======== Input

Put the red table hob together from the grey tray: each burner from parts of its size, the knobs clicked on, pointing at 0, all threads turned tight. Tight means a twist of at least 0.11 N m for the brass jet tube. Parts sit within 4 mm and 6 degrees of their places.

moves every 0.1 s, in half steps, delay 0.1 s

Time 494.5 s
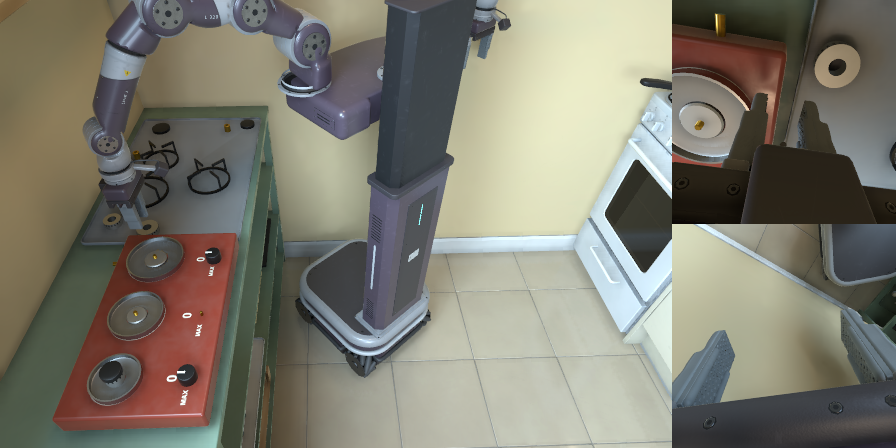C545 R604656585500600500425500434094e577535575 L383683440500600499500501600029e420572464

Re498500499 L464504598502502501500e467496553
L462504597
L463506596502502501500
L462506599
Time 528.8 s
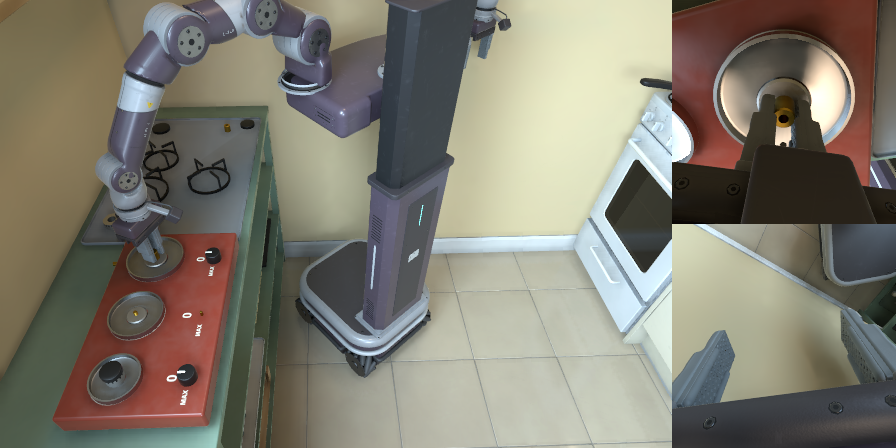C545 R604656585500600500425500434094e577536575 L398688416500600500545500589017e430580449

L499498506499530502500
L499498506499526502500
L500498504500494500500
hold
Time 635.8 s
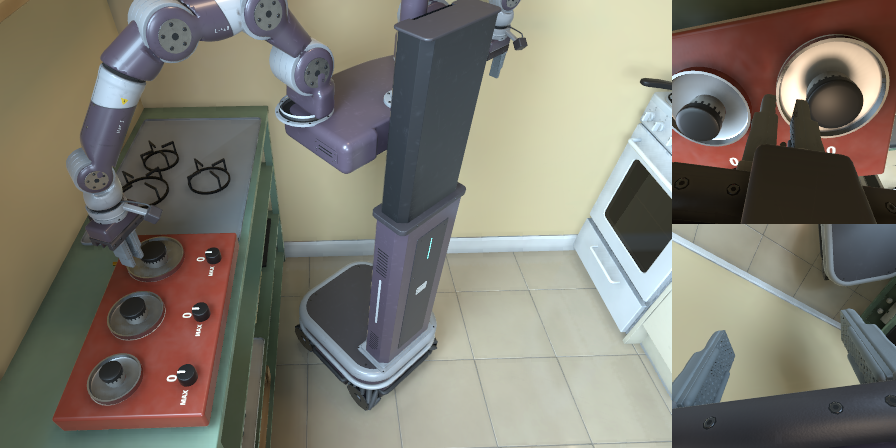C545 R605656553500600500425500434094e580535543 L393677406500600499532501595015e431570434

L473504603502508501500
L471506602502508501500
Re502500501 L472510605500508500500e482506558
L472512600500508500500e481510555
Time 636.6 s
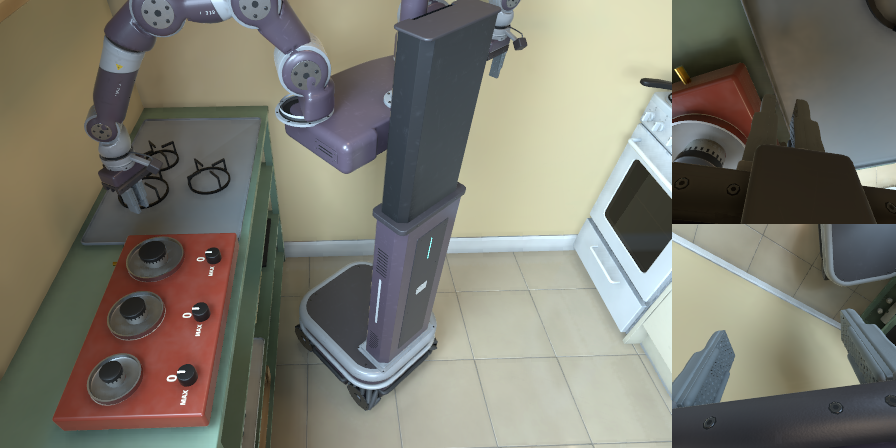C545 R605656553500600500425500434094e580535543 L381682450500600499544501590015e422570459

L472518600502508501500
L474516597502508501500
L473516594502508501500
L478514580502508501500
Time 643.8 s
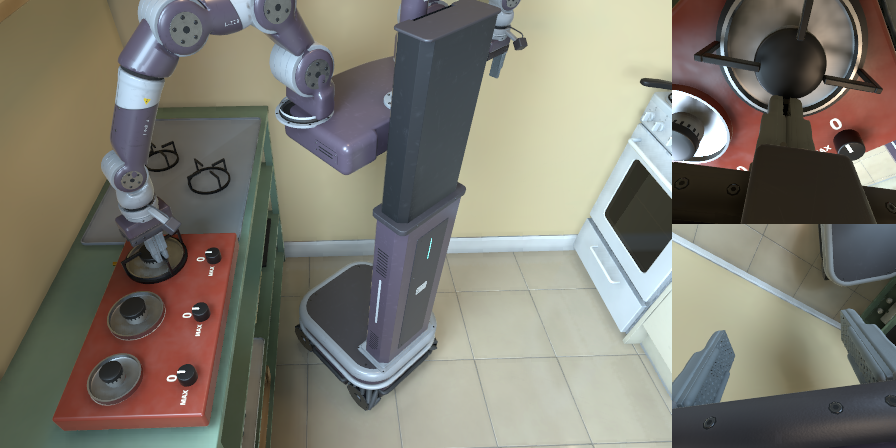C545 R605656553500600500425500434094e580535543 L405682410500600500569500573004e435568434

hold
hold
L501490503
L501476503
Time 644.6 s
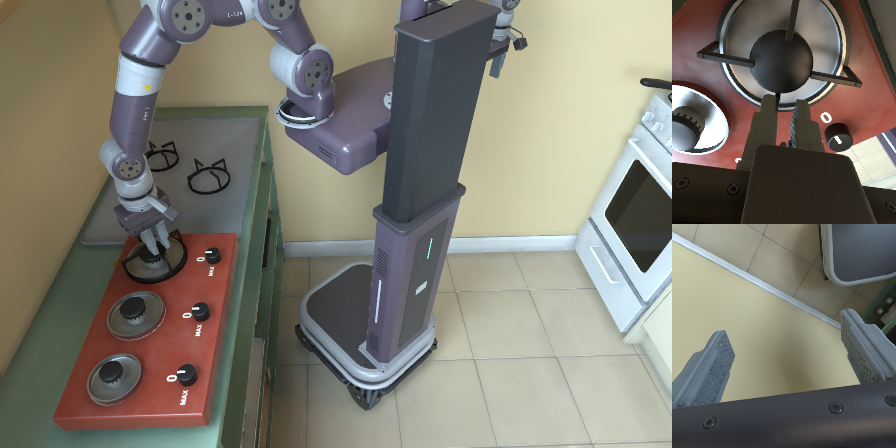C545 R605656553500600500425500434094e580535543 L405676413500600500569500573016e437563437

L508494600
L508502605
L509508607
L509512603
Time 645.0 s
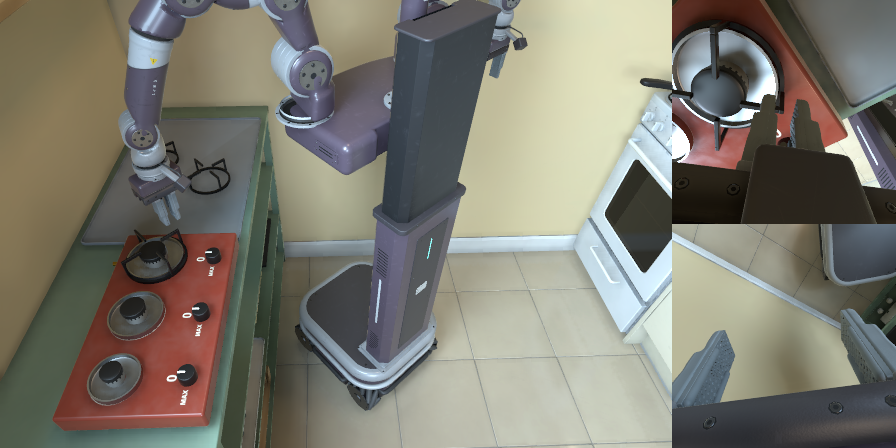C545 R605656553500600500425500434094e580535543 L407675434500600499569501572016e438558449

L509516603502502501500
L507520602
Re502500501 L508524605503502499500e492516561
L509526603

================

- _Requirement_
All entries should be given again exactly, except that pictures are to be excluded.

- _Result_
Put the red table hob together from the grey tray: each burner from parts of its size, the knobs clicked on, pointing at 0, all threads turned tight. Tight means a twist of at least 0.11 N m for the brass jet tube. Parts sit within 4 mm and 6 degrees of their places.

moves every 0.1 s, in half steps, delay 0.1 s

Time 494.5 s
C545 R604656585500600500425500434094e577535575 L383683440500600499500501600029e420572464

Re498500499 L464504598502502501500e467496553
L462504597
L463506596502502501500
L462506599
Time 528.8 s
C545 R604656585500600500425500434094e577536575 L398688416500600500545500589017e430580449

L499498506499530502500
L499498506499526502500
L500498504500494500500
hold
Time 635.8 s
C545 R605656553500600500425500434094e580535543 L393677406500600499532501595015e431570434

L473504603502508501500
L471506602502508501500
Re502500501 L472510605500508500500e482506558
L472512600500508500500e481510555
Time 636.6 s
C545 R605656553500600500425500434094e580535543 L381682450500600499544501590015e422570459

L472518600502508501500
L474516597502508501500
L473516594502508501500
L478514580502508501500
Time 643.8 s
C545 R605656553500600500425500434094e580535543 L405682410500600500569500573004e435568434

hold
hold
L501490503
L501476503
Time 644.6 s
C545 R605656553500600500425500434094e580535543 L405676413500600500569500573016e437563437

L508494600
L508502605
L509508607
L509512603
Time 645.0 s
C545 R605656553500600500425500434094e580535543 L407675434500600499569501572016e438558449

L509516603502502501500
L507520602
Re502500501 L508524605503502499500e492516561
L509526603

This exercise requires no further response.